Abstract

What is market price? This question is the focus of attention in the present essay that is the part of the series devoted to elaboration of probability economics. This concept is defined as a new quantitative method for description, analysis, and investigation of both model and real economies and markets. In the first part, natural and intelligible procedures were laid down for constructing probabilistic supply and demand functions in many-agent, many-good markets of an economy existing in a normal stationary state. This was done within the framework of the Stationary Probability Price Space Model. In the present article, we study the central issue of any economic theory using this model, namely the question of the nature of market prices. We have obtained the following main result of the work.

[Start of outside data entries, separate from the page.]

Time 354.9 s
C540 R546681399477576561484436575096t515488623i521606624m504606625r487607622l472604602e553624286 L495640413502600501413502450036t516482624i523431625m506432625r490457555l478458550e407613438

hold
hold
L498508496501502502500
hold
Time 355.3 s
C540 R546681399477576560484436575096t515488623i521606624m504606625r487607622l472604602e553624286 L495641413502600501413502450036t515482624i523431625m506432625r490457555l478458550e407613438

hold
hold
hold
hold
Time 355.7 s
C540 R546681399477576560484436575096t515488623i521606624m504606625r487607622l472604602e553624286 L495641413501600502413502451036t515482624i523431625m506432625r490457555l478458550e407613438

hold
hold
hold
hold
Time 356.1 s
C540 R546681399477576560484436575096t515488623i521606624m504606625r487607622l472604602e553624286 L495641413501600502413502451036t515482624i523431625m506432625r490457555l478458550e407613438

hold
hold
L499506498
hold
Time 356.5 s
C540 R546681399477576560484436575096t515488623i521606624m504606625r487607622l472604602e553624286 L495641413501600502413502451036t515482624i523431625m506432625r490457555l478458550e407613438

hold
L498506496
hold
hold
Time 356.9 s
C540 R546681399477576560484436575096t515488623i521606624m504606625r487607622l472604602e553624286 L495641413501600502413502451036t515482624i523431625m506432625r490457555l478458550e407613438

In the context of this model the term market price has changed its meaning. By its very nature, market prices are probabilistic. Under certain conditions they can be defined as local highs or maxima of the many-dimensional deal function, which is the product of the supply and demand functions of a many-agent and many-good market. It is shown that market prices do not depend at all on the total market supply and demand. Particular emphasis is placed on the comparative analysis of numerical results of the model for various model markets with known empirical facts. It is also shown that market prices for one-good markets are intersection points of the supply and demand elasticity curves. In the end of the article we give the set of partial differential equations for the calculation of market prices in many-agent, many-good markets. This article is intended for all interested in the background of economics, particularly in the axiomatic basis for modern economic theory.